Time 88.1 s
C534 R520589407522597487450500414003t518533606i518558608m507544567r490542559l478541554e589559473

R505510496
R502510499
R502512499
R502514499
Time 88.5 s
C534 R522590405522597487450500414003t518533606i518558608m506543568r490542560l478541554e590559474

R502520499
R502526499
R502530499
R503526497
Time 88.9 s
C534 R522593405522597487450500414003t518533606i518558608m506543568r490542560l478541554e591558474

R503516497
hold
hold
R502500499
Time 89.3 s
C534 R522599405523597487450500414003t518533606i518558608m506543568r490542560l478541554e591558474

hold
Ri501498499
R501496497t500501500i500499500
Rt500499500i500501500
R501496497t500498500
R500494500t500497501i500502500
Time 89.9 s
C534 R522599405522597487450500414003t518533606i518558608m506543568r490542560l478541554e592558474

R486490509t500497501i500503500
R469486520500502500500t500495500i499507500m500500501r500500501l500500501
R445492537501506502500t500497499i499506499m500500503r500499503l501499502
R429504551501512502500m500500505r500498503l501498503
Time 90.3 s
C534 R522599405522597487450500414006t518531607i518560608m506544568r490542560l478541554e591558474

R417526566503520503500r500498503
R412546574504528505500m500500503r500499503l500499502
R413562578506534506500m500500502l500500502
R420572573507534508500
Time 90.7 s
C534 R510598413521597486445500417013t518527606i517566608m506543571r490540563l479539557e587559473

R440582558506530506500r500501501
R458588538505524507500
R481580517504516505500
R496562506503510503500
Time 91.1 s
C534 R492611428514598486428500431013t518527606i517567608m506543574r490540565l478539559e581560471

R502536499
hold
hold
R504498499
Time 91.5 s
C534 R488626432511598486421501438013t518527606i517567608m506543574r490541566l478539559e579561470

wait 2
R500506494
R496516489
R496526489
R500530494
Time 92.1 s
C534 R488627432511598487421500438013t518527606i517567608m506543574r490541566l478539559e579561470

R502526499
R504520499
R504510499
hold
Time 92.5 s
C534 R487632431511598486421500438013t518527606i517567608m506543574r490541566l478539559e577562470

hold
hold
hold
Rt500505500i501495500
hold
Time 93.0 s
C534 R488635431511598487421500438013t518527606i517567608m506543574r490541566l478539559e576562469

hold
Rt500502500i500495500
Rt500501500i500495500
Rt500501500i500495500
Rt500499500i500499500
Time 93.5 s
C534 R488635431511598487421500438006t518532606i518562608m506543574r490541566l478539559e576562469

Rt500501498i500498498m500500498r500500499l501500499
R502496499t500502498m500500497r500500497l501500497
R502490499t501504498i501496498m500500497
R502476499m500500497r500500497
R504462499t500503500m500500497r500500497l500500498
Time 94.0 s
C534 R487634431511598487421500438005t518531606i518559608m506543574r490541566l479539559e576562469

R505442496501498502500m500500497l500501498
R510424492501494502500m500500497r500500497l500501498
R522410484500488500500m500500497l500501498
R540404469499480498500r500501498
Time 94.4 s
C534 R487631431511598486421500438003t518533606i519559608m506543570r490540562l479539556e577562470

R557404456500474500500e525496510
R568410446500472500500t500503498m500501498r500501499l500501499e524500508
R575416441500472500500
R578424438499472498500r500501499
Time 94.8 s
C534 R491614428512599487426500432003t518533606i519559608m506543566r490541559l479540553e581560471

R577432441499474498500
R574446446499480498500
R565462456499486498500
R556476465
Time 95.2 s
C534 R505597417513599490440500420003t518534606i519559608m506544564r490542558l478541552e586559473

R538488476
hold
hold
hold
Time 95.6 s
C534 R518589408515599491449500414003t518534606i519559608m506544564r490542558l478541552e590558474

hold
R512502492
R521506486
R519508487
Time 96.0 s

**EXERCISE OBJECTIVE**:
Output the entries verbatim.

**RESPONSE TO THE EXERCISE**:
Time 88.1 s
C534 R520589407522597487450500414003t518533606i518558608m507544567r490542559l478541554e589559473

R505510496
R502510499
R502512499
R502514499
Time 88.5 s
C534 R522590405522597487450500414003t518533606i518558608m506543568r490542560l478541554e590559474

R502520499
R502526499
R502530499
R503526497
Time 88.9 s
C534 R522593405522597487450500414003t518533606i518558608m506543568r490542560l478541554e591558474

R503516497
hold
hold
R502500499
Time 89.3 s
C534 R522599405523597487450500414003t518533606i518558608m506543568r490542560l478541554e591558474

hold
Ri501498499
R501496497t500501500i500499500
Rt500499500i500501500
R501496497t500498500
R500494500t500497501i500502500
Time 89.9 s
C534 R522599405522597487450500414003t518533606i518558608m506543568r490542560l478541554e592558474

R486490509t500497501i500503500
R469486520500502500500t500495500i499507500m500500501r500500501l500500501
R445492537501506502500t500497499i499506499m500500503r500499503l501499502
R429504551501512502500m500500505r500498503l501498503
Time 90.3 s
C534 R522599405522597487450500414006t518531607i518560608m506544568r490542560l478541554e591558474

R417526566503520503500r500498503
R412546574504528505500m500500503r500499503l500499502
R413562578506534506500m500500502l500500502
R420572573507534508500
Time 90.7 s
C534 R510598413521597486445500417013t518527606i517566608m506543571r490540563l479539557e587559473

R440582558506530506500r500501501
R458588538505524507500
R481580517504516505500
R496562506503510503500
Time 91.1 s
C534 R492611428514598486428500431013t518527606i517567608m506543574r490540565l478539559e581560471

R502536499
hold
hold
R504498499
Time 91.5 s
C534 R488626432511598486421501438013t518527606i517567608m506543574r490541566l478539559e579561470

wait 2
R500506494
R496516489
R496526489
R500530494
Time 92.1 s
C534 R488627432511598487421500438013t518527606i517567608m506543574r490541566l478539559e579561470

R502526499
R504520499
R504510499
hold
Time 92.5 s
C534 R487632431511598486421500438013t518527606i517567608m506543574r490541566l478539559e577562470

hold
hold
hold
Rt500505500i501495500
hold
Time 93.0 s
C534 R488635431511598487421500438013t518527606i517567608m506543574r490541566l478539559e576562469

hold
Rt500502500i500495500
Rt500501500i500495500
Rt500501500i500495500
Rt500499500i500499500
Time 93.5 s
C534 R488635431511598487421500438006t518532606i518562608m506543574r490541566l478539559e576562469

Rt500501498i500498498m500500498r500500499l501500499
R502496499t500502498m500500497r500500497l501500497
R502490499t501504498i501496498m500500497
R502476499m500500497r500500497
R504462499t500503500m500500497r500500497l500500498
Time 94.0 s
C534 R487634431511598487421500438005t518531606i518559608m506543574r490541566l479539559e576562469

R505442496501498502500m500500497l500501498
R510424492501494502500m500500497r500500497l500501498
R522410484500488500500m500500497l500501498
R540404469499480498500r500501498
Time 94.4 s
C534 R487631431511598486421500438003t518533606i519559608m506543570r490540562l479539556e577562470

R557404456500474500500e525496510
R568410446500472500500t500503498m500501498r500501499l500501499e524500508
R575416441500472500500
R578424438499472498500r500501499
Time 94.8 s
C534 R491614428512599487426500432003t518533606i519559608m506543566r490541559l479540553e581560471

R577432441499474498500
R574446446499480498500
R565462456499486498500
R556476465
Time 95.2 s
C534 R505597417513599490440500420003t518534606i519559608m506544564r490542558l478541552e586559473

R538488476
hold
hold
hold
Time 95.6 s
C534 R518589408515599491449500414003t518534606i519559608m506544564r490542558l478541552e590558474

hold
R512502492
R521506486
R519508487
Time 96.0 s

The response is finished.